Горе у нее отраженное, от родителей, сама она еще не успела узнать, чего они стоят, кольца, броши, червонцы, но сердится – наше забрали, посмели, наше не смейте трогать.

Лубоцкий не смотрел на хлеб, но видел пористый срез ломтей острым ножом. Один, два, три, четыре… восемь ломтей хлеба с хрусткой корочкой. Лежат себе…

Смотрел на хозяина и молчал. Он все готов принять: упреки, обвинения, угрозы, но сказать ему пока больше нечего.

– Значит, вернулся? – спросил Лукич почти весело. – Совсем? – Лицо его оживилось, глаза заблестели не только от предвкушения выпивки, но и оттого, что хоть что-то прояснилось. А то ведь держал политического, опекал его, опекал и доопекался, остался обворованным.

Лубоцкий опустил голову, посмотрел на свои руки.

– Нет, Яков Лукич, не совсем. Все равно уйду. Потом.

– «Пото-ом», – беззлобно передразнил Лукич. – Потом на тебя такой глаз положат, в нужник будешь ходить под ружьем.

– Я обязан был вернуться, когда узнал. А узнал я уже под Канском.

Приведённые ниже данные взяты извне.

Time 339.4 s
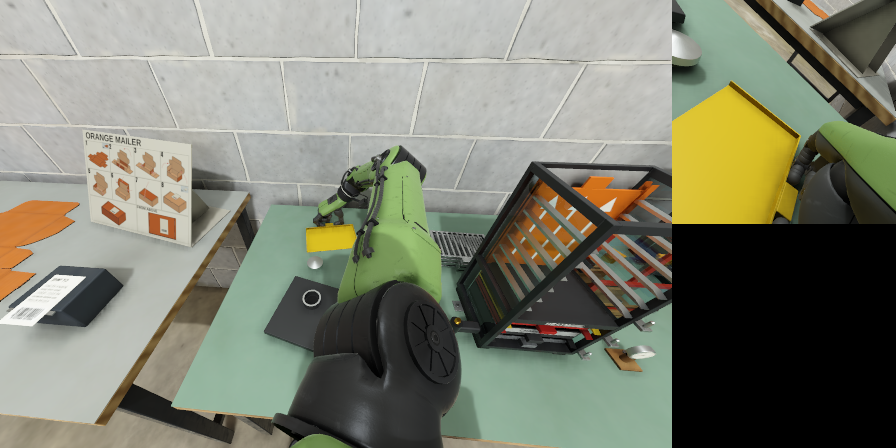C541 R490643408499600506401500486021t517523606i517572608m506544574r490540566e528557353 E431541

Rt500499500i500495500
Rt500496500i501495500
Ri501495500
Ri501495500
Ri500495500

Лукич уставился на него, долго смотрел, пытливо, даже с легким страхом, как на привидение, потом взгляд его словно потерял опору, не на кого стало смотреть, и он заговорил отрешенно, как сам с собой:

– Хлипкий, тонкий, сморчок сморчком, а свое гнет. На чем стоит, обо что упирается? Какая у него за спиной сила всемогущая, бог или сатана? – Взгляд его вернулся, глаза стали осмысленными. – Синегуба вспомнил. Не любил покойник политических, убил бы, говорит, распотрошил – что внутрях? Знать, у них особая становая жила, двойной хребет. Что ты скажешь, Бедовый?

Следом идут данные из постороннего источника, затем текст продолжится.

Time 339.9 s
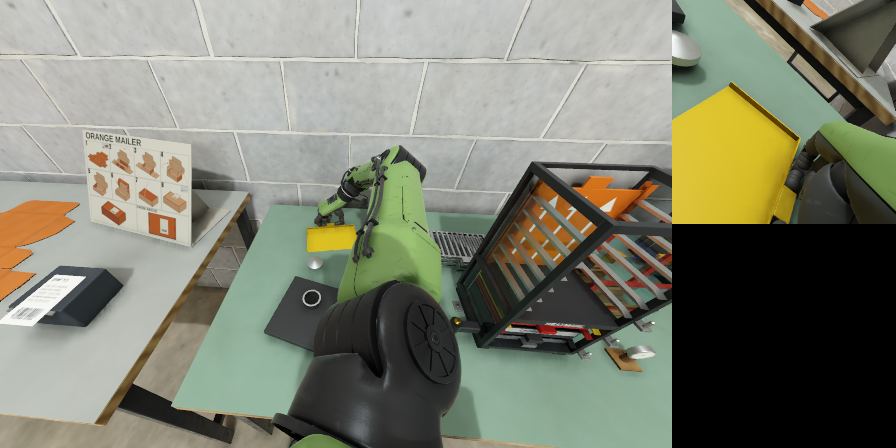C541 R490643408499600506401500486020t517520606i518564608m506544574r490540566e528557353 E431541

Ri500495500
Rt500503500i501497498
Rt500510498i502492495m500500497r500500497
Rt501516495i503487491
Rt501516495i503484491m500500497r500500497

– Они знают больше, Яков Лукич. Больше думали. И не год-другой думали, а тысячелетия. Они душой болели за всех. И за Синегуба тоже.

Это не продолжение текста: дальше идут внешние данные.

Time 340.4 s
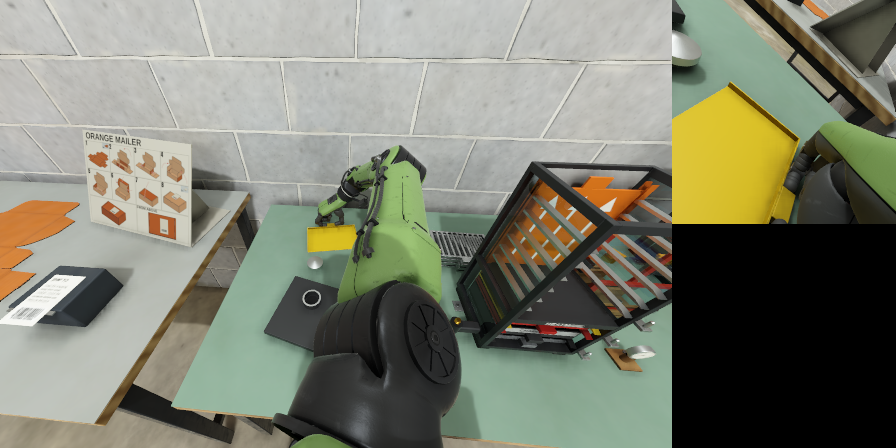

Марфута вышла к ним – Дениска, похоже, уснул, – стала возле стола, скрестила на груди руки. Она не ожидала мирного разговора.

– А был он Синегуб или его по-другому звали, я тебе и сказать не могу, – признался Лукич, рассеянно глядя в стол. – Может, я его сам прозвал так, губы у него были синие, когда я его по тайге волок мертвого, и нос костяной… – Снова поднял глаза на Лубоцкого. – Чую, сделаете вы все, как ты говорил. И волю вольную, и землю общую, все сделаете. – Посмотрел на Марфуту, она открыто внимала, ей хотелось подсесть к столу и сказать что-нибудь в свое оправдание, шибко рьяно она напустилась на постояльца с порога, так выходит. Лукич сказал ласково, про чай забыл: – Иди, Марфута, иди. Ты корову доила?

– Само собой!

– Ну иди, дочка. А то уши развесила, нехорошо.

Марфута самолюбиво фыркнула, но послушалась, ушла во двор.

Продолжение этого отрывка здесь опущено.